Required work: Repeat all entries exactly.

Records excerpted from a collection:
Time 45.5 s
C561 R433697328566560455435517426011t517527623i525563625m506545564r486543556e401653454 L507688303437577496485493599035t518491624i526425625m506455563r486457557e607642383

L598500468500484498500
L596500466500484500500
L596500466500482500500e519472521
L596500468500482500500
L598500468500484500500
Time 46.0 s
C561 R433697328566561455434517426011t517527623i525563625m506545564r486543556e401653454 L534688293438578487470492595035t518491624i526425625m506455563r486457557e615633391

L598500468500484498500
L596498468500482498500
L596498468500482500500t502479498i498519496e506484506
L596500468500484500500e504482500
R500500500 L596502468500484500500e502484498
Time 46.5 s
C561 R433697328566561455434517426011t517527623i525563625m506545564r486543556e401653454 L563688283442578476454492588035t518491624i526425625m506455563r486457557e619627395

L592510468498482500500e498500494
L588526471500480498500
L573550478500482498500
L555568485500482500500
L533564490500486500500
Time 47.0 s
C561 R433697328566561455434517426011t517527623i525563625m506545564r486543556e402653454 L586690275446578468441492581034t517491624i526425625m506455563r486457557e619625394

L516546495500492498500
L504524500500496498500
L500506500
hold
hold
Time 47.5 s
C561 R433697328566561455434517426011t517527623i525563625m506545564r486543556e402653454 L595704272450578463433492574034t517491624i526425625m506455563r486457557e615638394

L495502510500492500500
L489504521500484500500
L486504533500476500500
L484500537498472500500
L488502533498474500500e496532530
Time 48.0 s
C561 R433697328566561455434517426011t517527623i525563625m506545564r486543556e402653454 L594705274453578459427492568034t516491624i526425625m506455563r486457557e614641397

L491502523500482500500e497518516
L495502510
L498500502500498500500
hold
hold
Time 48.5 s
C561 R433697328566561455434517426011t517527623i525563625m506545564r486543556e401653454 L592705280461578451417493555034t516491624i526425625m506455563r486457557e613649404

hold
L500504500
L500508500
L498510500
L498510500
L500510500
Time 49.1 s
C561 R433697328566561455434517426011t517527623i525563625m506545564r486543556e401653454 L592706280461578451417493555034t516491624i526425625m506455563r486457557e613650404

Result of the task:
Time 45.5 s
C561 R433697328566560455435517426011t517527623i525563625m506545564r486543556e401653454 L507688303437577496485493599035t518491624i526425625m506455563r486457557e607642383

L598500468500484498500
L596500466500484500500
L596500466500482500500e519472521
L596500468500482500500
L598500468500484500500
Time 46.0 s
C561 R433697328566561455434517426011t517527623i525563625m506545564r486543556e401653454 L534688293438578487470492595035t518491624i526425625m506455563r486457557e615633391

L598500468500484498500
L596498468500482498500
L596498468500482500500t502479498i498519496e506484506
L596500468500484500500e504482500
R500500500 L596502468500484500500e502484498
Time 46.5 s
C561 R433697328566561455434517426011t517527623i525563625m506545564r486543556e401653454 L563688283442578476454492588035t518491624i526425625m506455563r486457557e619627395

L592510468498482500500e498500494
L588526471500480498500
L573550478500482498500
L555568485500482500500
L533564490500486500500
Time 47.0 s
C561 R433697328566561455434517426011t517527623i525563625m506545564r486543556e402653454 L586690275446578468441492581034t517491624i526425625m506455563r486457557e619625394

L516546495500492498500
L504524500500496498500
L500506500
hold
hold
Time 47.5 s
C561 R433697328566561455434517426011t517527623i525563625m506545564r486543556e402653454 L595704272450578463433492574034t517491624i526425625m506455563r486457557e615638394

L495502510500492500500
L489504521500484500500
L486504533500476500500
L484500537498472500500
L488502533498474500500e496532530
Time 48.0 s
C561 R433697328566561455434517426011t517527623i525563625m506545564r486543556e402653454 L594705274453578459427492568034t516491624i526425625m506455563r486457557e614641397

L491502523500482500500e497518516
L495502510
L498500502500498500500
hold
hold
Time 48.5 s
C561 R433697328566561455434517426011t517527623i525563625m506545564r486543556e401653454 L592705280461578451417493555034t516491624i526425625m506455563r486457557e613649404

hold
L500504500
L500508500
L498510500
L498510500
L500510500
Time 49.1 s
C561 R433697328566561455434517426011t517527623i525563625m506545564r486543556e401653454 L592706280461578451417493555034t516491624i526425625m506455563r486457557e613650404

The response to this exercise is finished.